I wonder if part of the problem isn’t that public officials spend so much of their time at official functions. At these places we dress up, behave our best, mug for the cameras and never, ever show our less presentable selves. Everyone is well-dressed, everyone is attentive to everyone else, we all laugh at each other’s jokes. It’s a fantasy world, one rightly entered on occasion for limited goals (academic exchange and fundraising are two that come to mind). But no one should live there permanently.

Institutional leaders can’t avoid going there from time to time. And when we do we could use the church’s help to be faithful to our vows, not only of marriage, but of baptism when we promise lives of holiness. Since the early 20th century the Gideons have recognized that business people away from home felt lonely, unappreciated, rootless and anonymous -- a perfect cocktail for marital infidelity.
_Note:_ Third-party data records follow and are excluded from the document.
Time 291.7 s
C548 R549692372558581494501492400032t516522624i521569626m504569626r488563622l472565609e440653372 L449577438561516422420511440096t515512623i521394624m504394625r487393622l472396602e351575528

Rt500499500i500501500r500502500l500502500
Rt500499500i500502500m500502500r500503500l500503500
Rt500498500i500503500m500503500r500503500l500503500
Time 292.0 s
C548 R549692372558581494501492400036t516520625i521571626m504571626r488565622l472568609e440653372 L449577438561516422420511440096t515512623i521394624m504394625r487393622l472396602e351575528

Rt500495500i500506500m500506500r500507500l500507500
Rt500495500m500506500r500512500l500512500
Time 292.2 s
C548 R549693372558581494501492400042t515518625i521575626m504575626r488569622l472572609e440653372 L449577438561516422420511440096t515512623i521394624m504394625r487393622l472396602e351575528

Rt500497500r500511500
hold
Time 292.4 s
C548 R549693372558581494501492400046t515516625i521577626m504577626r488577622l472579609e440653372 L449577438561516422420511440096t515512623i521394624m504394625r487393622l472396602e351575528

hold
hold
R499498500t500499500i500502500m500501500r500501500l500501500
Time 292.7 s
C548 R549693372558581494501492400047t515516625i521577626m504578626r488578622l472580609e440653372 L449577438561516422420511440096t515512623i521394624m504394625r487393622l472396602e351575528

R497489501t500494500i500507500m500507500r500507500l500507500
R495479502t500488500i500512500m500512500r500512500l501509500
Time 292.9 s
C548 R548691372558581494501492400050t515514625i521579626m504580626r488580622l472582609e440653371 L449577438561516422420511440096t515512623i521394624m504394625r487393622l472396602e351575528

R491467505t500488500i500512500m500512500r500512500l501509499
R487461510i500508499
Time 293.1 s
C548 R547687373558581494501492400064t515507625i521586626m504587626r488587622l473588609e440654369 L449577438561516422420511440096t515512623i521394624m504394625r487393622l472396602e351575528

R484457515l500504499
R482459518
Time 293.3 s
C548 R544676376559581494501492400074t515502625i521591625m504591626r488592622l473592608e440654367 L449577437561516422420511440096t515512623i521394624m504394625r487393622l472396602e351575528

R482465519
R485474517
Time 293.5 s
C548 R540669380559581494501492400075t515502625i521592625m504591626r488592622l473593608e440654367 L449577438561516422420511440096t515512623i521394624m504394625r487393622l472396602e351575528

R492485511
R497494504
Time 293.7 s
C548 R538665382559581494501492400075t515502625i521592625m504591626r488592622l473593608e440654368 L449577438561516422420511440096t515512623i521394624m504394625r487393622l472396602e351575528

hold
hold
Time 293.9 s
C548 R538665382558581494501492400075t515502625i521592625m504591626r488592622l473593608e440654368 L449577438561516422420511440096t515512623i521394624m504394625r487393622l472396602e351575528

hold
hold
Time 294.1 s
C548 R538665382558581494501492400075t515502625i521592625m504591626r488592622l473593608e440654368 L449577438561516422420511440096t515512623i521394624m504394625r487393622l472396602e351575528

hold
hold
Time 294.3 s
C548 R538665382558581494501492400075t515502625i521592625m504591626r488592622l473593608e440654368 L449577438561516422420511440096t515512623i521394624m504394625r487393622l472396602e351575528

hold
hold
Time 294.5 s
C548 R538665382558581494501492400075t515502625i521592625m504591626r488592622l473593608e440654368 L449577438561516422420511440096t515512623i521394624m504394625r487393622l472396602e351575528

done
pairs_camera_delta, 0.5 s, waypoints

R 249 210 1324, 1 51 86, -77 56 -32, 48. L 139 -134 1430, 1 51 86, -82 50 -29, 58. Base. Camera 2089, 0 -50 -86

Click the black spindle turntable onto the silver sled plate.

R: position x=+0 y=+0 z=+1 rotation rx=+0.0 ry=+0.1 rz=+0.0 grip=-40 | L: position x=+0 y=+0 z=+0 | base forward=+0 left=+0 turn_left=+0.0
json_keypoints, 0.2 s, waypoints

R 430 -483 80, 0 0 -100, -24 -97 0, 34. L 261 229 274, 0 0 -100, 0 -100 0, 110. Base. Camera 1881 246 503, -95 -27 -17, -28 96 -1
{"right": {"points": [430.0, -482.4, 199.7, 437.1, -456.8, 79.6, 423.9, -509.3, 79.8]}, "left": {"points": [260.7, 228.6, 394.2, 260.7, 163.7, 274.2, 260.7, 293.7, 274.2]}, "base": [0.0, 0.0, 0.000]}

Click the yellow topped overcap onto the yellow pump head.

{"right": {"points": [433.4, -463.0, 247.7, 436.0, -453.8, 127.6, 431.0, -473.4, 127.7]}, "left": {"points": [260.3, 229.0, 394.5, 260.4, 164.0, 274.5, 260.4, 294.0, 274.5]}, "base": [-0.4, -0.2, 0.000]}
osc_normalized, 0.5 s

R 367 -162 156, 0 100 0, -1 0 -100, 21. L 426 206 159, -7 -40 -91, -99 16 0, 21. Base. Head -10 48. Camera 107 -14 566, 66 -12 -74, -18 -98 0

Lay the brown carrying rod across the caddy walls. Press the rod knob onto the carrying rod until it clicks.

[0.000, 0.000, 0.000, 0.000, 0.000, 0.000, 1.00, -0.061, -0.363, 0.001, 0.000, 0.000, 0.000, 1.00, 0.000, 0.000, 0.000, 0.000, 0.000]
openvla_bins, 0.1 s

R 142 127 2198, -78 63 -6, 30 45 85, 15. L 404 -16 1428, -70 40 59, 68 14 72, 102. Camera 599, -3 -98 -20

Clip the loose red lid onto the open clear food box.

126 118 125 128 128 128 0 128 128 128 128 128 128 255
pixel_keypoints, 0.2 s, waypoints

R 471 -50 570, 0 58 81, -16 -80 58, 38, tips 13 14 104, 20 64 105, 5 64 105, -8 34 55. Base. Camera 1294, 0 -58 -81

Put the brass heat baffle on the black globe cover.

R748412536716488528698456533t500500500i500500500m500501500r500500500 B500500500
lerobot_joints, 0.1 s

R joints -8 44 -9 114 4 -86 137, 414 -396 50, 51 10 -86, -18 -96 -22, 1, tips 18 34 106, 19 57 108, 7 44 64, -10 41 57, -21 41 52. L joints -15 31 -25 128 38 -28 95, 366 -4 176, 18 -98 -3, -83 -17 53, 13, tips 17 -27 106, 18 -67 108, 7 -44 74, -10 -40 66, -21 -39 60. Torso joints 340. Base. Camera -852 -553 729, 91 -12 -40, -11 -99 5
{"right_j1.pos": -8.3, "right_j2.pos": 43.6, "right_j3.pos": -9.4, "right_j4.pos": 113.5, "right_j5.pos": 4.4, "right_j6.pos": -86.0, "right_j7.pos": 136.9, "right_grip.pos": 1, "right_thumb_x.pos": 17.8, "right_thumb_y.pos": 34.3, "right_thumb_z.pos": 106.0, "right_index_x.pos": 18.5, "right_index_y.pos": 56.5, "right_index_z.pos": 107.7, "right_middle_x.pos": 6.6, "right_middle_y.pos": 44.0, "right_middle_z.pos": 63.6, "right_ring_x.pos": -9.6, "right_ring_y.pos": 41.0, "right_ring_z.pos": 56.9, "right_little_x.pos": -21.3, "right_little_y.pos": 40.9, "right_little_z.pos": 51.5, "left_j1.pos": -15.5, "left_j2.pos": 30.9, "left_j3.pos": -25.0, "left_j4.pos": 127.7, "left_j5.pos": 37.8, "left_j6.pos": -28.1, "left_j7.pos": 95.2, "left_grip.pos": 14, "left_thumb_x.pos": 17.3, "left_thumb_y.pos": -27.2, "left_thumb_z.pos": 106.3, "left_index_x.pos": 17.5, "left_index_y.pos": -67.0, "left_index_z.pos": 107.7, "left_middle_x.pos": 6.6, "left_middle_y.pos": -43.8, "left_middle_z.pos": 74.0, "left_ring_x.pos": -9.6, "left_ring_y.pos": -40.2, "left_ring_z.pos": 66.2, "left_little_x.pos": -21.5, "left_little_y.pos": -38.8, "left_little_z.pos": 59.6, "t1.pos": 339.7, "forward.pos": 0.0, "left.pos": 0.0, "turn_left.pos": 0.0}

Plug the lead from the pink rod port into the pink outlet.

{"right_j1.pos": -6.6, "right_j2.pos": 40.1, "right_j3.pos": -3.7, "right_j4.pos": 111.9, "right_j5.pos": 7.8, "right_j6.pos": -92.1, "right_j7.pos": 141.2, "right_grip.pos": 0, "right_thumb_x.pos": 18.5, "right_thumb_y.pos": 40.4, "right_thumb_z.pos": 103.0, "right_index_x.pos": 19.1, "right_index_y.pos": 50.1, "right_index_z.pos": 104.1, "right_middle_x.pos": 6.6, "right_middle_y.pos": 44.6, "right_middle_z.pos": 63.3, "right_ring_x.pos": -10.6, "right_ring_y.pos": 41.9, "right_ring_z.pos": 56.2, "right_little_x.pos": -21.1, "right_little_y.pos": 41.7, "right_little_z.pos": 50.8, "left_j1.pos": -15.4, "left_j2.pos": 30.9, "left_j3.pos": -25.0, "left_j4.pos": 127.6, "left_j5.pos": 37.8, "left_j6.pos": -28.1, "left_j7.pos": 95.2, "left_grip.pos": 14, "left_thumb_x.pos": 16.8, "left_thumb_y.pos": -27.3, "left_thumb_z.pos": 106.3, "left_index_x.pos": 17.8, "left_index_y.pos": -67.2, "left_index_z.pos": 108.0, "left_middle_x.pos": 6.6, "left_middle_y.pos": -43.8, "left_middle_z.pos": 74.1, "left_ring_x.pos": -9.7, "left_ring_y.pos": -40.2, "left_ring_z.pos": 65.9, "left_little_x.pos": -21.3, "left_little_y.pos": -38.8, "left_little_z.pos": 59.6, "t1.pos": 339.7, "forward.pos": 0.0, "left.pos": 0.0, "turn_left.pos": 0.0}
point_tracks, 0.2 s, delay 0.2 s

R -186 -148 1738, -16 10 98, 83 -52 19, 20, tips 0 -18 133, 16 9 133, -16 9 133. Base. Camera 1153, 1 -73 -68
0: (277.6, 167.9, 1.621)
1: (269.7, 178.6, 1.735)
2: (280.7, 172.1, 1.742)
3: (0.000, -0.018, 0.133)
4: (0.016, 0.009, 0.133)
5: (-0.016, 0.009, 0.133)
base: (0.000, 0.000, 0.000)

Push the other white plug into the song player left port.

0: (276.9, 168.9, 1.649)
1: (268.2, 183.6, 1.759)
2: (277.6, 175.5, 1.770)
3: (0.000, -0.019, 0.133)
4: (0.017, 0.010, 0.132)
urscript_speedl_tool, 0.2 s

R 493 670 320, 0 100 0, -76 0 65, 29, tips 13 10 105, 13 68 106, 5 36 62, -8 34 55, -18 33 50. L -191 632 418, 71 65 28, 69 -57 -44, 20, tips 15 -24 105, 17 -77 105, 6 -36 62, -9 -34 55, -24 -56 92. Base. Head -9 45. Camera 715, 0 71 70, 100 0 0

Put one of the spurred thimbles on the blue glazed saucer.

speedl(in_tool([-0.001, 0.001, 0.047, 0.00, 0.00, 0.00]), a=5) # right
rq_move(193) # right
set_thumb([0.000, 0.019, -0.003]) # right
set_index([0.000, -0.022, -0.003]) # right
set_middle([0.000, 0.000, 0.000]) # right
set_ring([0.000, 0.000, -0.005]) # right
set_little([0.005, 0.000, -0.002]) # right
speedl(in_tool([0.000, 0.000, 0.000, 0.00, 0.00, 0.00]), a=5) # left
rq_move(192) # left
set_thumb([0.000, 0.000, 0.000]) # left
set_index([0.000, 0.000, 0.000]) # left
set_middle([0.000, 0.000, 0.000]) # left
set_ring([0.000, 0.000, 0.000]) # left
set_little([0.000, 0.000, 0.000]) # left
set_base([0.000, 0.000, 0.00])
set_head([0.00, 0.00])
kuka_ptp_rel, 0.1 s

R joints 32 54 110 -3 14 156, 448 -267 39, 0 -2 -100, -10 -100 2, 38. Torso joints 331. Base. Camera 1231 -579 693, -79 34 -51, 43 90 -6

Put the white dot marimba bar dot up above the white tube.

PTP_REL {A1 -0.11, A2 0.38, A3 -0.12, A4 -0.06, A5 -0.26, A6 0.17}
Their recipe -- a Bible in every hotel room -- may not be protection enough and risks seeming precious rather than powerful. But it suggests that at least in one case, someone in the church thought creatively about how to name a problem and help solve it.

What else might work? One way would be to bring our kids with us to such functions (I’ve noticed female professionals seem more likely to do this than male ones). As every married couple knows, nothing kills the mood like a four-year-old who won’t eat his green beans or stop hitting his brother. When I suggested this fix to one female colleague she thought back to the night before, when her two-year old threw arugula across the room and sobbed when different foods touched each other on his plate. Cute, to be sure. But hardly sexy.

Another would be to preach with as much moral certainty as this magazine, at least once in a while. It’s humbling that Time denounces these men’s behavior far more loudly than I’ve heard any church leader do (including our habitual moral fulminators in the public eye). Once, my wife preached a straight-forward sermon against adultery, proclaiming that Christians should be people who keep their vows, especially their marriage vows. More than one listener thanked her profusely. It might not have mattered if their first husbands had heard such a message -- but then again, maybe it would have?

Of course it’s more important to name what we’re for than what we’re against. We’re for marriage. It’s beautiful, a treasure, and even sexy. No wonder it’s the Bible’s favorite metaphor for God’s relationship to humanity. As for leaders, the more examples of genuine fulfilling love we can hold up in storytelling, the better. For what message could be more important to institutional health than that of joyful loyalty?

Perhaps the real question is this: How do we turn “business” travel into pilgrimage -- in which we go looking not just to meet ours or our institution’s needs, but to meet Jesus?

Jason Byassee is an executive director of Leadership Education at Duke Divinity.